Department of Ecology, University of Szeged, Közép fasor 52, Szeged 6726, Hungary; MTA-SZTE Lendület Applied Ecology Research Group, Közép fasor 52, Szeged 6726, Hungary.
Department of Ecology, University of Szeged, Közép fasor 52, Szeged 6726, Hungary.
Sci Total Environ. 2023 Jan 15;856(Pt 1):158960. doi: 10.1016/j.scitotenv.2022.158960. Epub 2022 Sep 24.
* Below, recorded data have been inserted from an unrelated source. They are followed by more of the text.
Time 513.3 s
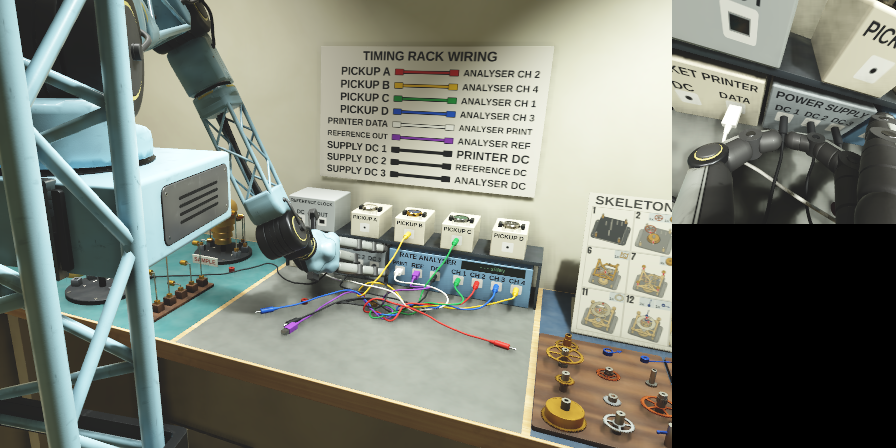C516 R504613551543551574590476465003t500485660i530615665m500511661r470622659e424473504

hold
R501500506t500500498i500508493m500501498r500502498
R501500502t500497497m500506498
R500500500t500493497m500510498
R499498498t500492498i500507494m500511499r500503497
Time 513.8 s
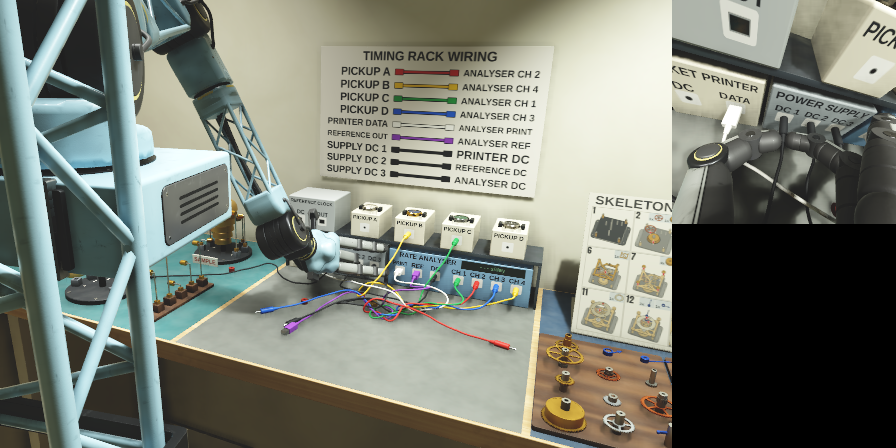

The most widespread nature-based solution for mitigating climate change is tree planting. When realized as forest restoration in historically forested biomes, it can efficiently contribute to the sequestration of atmospheric carbon and can also entail significant biodiversity and ecosystem service benefits. Conversely, tree planting in naturally open biomes can have adverse effects, of which water shortage due to increased evapotranspiration is among the most alarming ones. Here we assessed how soil texture affects the strength of the trade-off between tree cover and water balance in the forest-steppe biome, where the global pressure for afforestation is threatening with increasing tree cover above historical levels. Here we monitored vertical soil moisture dynamics in four stands in each of the most common forest types of lowland Hungary on well-drained, sandy (natural poplar groves, and Robinia and pine plantations) and on poorly drained, silty-clayey soils (natural oak stands and Robinia plantations), and neighboring grasslands. We found that forests on sand retain moisture in the topsoil (approx. 20 cm) throughout the year, but a thick dry layer develops below that during the vegetation period, significantly impeding groundwater recharge. Neighboring sandy grasslands showed an opposite pattern, with often dry topsoil but intact moisture reserves below, allowing deep percolation. In contrast, forests on silty-clayey soils did not desiccate lower soil layers compared neighboring grasslands, which in turn showed moisture patterns similar to sandy grasslands. We conclude that, in water-limited temperate biomes where landscape-wide water regime depends on deep percolation, soil texture should drive the spatial allocation of tree-based climate mitigation efforts. On sand, the establishment of new forests should be kept to a minimum and grassland restoration should be preferred. The trade-off between water and carbon is less pronounced on silty-clayey soils, making forest patches and wooded rangelands viable targets for both climate mitigation and ecosystem restoration.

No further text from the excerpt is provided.